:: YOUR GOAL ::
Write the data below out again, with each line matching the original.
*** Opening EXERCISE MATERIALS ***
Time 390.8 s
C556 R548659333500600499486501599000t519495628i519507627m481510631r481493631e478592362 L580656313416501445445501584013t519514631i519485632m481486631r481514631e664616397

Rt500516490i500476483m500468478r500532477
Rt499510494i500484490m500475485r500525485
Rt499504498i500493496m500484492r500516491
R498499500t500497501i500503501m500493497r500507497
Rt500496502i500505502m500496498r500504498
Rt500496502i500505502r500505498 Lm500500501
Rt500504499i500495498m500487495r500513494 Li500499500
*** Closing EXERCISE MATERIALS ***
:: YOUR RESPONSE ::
Time 390.8 s
C556 R548659333500600499486501599000t519495628i519507627m481510631r481493631e478592362 L580656313416501445445501584013t519514631i519485632m481486631r481514631e664616397

Rt500516490i500476483m500468478r500532477
Rt499510494i500484490m500475485r500525485
Rt499504498i500493496m500484492r500516491
R498499500t500497501i500503501m500493497r500507497
Rt500496502i500505502m500496498r500504498
Rt500496502i500505502r500505498 Lm500500501
Rt500504499i500495498m500487495r500513494 Li500499500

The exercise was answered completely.